Philip Larkin Retrato

El poeta y crítico de jazz Philip Larkin

AUBADE de Philip Larkin, una versión en español con nota introductoria de su contrito traductor. Por Enrique Martín Ferrera.

Larkin 1

Philip Larkin en su biblioteca


AUBADE

By Philip Larkin

I work all day, and get half-drunk at night.

Waking at four to soundless dark, I stare.

In time the curtain-edges will grow light.

Till then I see what’s really always there:

Unresting death, a whole day nearer now,

Making all thought impossible but how

And where and when I shall myself die.

Arid interrogation: yet the dread

Of dying, and being dead,

Flashes afresh to hold and horrify.

The mind blanks at the glare. Not in remorse

— The good not done, the love not given, time

Torn off unused — nor wretchedly because

An only life can take so long to climb

Clear of its wrong beginnings, and may never;

But at the total emptiness for ever,

The sure extinction that we travel to

And shall be lost in always. Not to be here,

Not to be anywhere,

And soon; nothing more terrible, nothing more true.

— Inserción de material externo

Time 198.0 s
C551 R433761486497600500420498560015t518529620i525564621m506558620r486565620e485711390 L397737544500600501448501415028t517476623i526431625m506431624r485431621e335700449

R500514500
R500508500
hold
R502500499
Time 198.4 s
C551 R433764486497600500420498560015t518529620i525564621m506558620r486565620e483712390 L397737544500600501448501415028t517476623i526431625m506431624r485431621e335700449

This is a special way of being afraid

No trick dispels. Religion used to try,

That vast moth-eaten musical brocade

Created to pretend we never die,

And specious stuff that says No rational being

Can fear a thing it will not feel, not seeing

That this is what we fear — no sight, no sound,

No touch or taste or smell, nothing to think with,

Nothing to love or link with,

The anaesthetic from which none come round.

And so it stays just on the edge of vision,

A small unfocused blur, a standing chill

That slows each impulse down to indecision.

Most things may never happen: this one will,

And realisation of it rages out

In furnace-fear when we are caught without

People or drink. Courage is no good:

It means not scaring others. Being brave

Lets no one off the grave.

Death is no different whined at than withstood.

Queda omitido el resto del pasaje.